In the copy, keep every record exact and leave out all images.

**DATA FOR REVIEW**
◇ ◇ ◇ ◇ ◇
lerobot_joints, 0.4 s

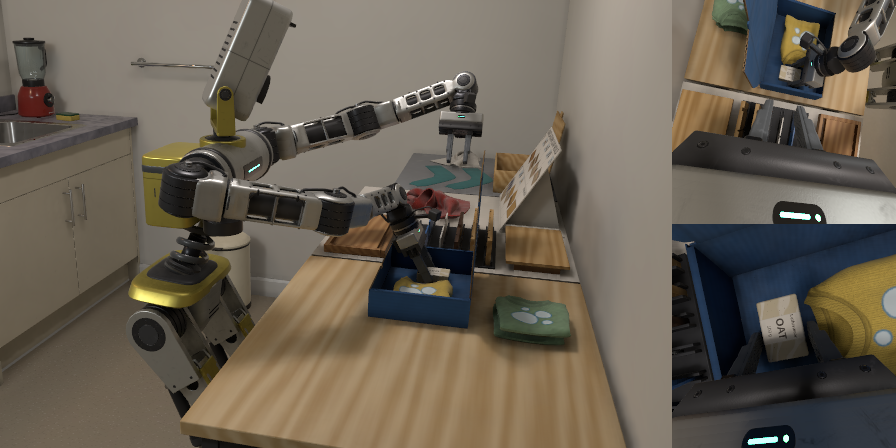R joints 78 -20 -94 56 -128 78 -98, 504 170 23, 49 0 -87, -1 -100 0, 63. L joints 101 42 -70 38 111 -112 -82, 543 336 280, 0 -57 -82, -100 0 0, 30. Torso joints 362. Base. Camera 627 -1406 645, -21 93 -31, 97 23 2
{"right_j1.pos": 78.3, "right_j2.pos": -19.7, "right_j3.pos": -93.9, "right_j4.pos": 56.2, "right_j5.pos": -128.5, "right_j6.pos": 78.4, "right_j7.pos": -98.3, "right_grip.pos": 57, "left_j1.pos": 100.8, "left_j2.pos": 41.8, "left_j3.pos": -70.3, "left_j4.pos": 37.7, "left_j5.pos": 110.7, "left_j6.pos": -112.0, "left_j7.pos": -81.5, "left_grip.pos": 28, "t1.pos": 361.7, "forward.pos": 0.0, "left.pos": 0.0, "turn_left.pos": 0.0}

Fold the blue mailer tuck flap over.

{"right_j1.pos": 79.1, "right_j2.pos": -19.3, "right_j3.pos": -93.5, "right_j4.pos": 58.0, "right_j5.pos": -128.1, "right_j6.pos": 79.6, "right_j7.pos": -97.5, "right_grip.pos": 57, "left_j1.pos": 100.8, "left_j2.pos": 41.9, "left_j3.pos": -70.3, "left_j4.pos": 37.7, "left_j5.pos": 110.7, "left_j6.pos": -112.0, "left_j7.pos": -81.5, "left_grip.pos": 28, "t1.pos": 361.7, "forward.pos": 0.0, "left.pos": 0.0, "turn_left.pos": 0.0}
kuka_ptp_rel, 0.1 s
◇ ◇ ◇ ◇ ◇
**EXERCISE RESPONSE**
lerobot_joints, 0.4 s

R joints 78 -20 -94 56 -128 78 -98, 504 170 23, 49 0 -87, -1 -100 0, 63. L joints 101 42 -70 38 111 -112 -82, 543 336 280, 0 -57 -82, -100 0 0, 30. Torso joints 362. Base. Camera 627 -1406 645, -21 93 -31, 97 23 2
{"right_j1.pos": 78.3, "right_j2.pos": -19.7, "right_j3.pos": -93.9, "right_j4.pos": 56.2, "right_j5.pos": -128.5, "right_j6.pos": 78.4, "right_j7.pos": -98.3, "right_grip.pos": 57, "left_j1.pos": 100.8, "left_j2.pos": 41.8, "left_j3.pos": -70.3, "left_j4.pos": 37.7, "left_j5.pos": 110.7, "left_j6.pos": -112.0, "left_j7.pos": -81.5, "left_grip.pos": 28, "t1.pos": 361.7, "forward.pos": 0.0, "left.pos": 0.0, "turn_left.pos": 0.0}

Fold the blue mailer tuck flap over.

{"right_j1.pos": 79.1, "right_j2.pos": -19.3, "right_j3.pos": -93.5, "right_j4.pos": 58.0, "right_j5.pos": -128.1, "right_j6.pos": 79.6, "right_j7.pos": -97.5, "right_grip.pos": 57, "left_j1.pos": 100.8, "left_j2.pos": 41.9, "left_j3.pos": -70.3, "left_j4.pos": 37.7, "left_j5.pos": 110.7, "left_j6.pos": -112.0, "left_j7.pos": -81.5, "left_grip.pos": 28, "t1.pos": 361.7, "forward.pos": 0.0, "left.pos": 0.0, "turn_left.pos": 0.0}
kuka_ptp_rel, 0.1 s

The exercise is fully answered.